Higher HSAs contributions.
Currently, HSA contributions limits for 2018 are set to be $3,450 for self-only coverage and $6,900 for family coverage, plus a $1,000 catch-up contribution for those ages 55 and older. Only the account holder may make a catch-up contribution. Republicans had proposed:

  • Nearly doubling the annual HSA contribution limits to equal the out-of-pocket maximums that apply to high-deductible health plans (for 2018: $6,650 for self-only coverage and $13,300 for family coverage), plus the $1,000 catch-up contribution for those ages 55 and older.

  • Allowing spouses ages 55 and older to make catch-up contributions to the same HSA.

Eased HSA restrictions.
 Under the ACA, the tax on HSA distributions for nonmedical expenses is 20 percent. HSA funds may not be used for over-the-counter medical items without a prescription, and HSAs may not reimburse for expenses incurred before the account is established. Republicans had proposed:

  • Lowering the tax on HSA distributions for nonmedical expenses to 10 percent, its pre-ACA level.

  • Allowing HSA funds to be used for over-the-counter medical items.

  • Allowing HSAs to reimburse for expenses incurred up to 60 days before the account is established, if the individual was eligible to open an account during that period.

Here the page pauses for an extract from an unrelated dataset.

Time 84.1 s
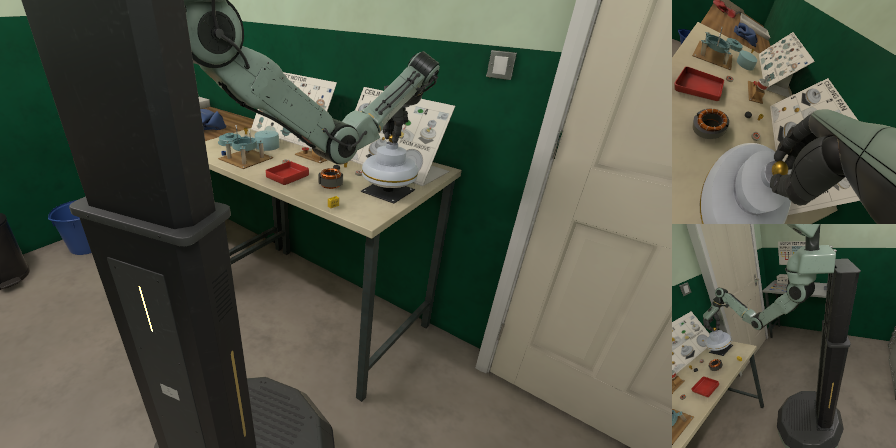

  • Allowing HSAs to be used to pay health insurance premiums for individual-market plans, including Medicare-supplemental ("Medigap") health plans.

  • Allowing HSAs to reimburse for medical expenses of nondependent adult children covered under the account holder's health plan.

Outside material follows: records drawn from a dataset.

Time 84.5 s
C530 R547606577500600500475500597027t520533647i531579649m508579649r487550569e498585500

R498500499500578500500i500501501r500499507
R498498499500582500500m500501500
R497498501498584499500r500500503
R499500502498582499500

The Republican health care bills also would have eliminated the ACA's cap on employee contributions to flexible spending accounts (FSAs), originally set at $2,500 then indexed for inflation (the 2017 limit is $2,600). The GOP measures would let employers limit employee FSA contributions.

Another commonly mentioned HSA reform, although not included in the GOP bills, would allow HSAs to pay for health services under all types of health plans, repealing the current rule that HSAs may only be coupled with high-deductible health plans (HDHPs).

[SHRM members-only toolkit: Managing Health Care Costs]

"SHRM fully supports the repeal of the restrictions on the use and limitations on contributions to health savings accounts and flexible spending accounts," Birbal said. "The promotion of HSAs will continue to allow employers the flexibility to offer a benefits package that best meets the needs of their workforce and would further provide medical financial stability and significant relief for employees."

Below, benefit experts weigh in on the provisions that are expected to be reintroduced in future legislation

A Benefit Just for High Earners?

Would allowing HSAs to pay for plan premiums encourage individuals to build up HSA funds during their working years to pay for post-employment health coverage?

"In an ideal world, yes. But this would require a massive amount of education and communication to shift employees away from thinking of HSAs as bank accounts and instead viewing them as supplemental retirement plans," said Kim Buckey, a health care regulations expert and vice president of client services at DirectPath, a Birmingham, Ala.-based strategic employee engagement and health care compliance advisory firm.

"Folks would need to get comfortable with investing those funds rather than keeping them in cash," she explained. "Also, younger workers might not be interested—their discretionary dollars are likely going to reduce debt, not saving for something 30 to 40 years away."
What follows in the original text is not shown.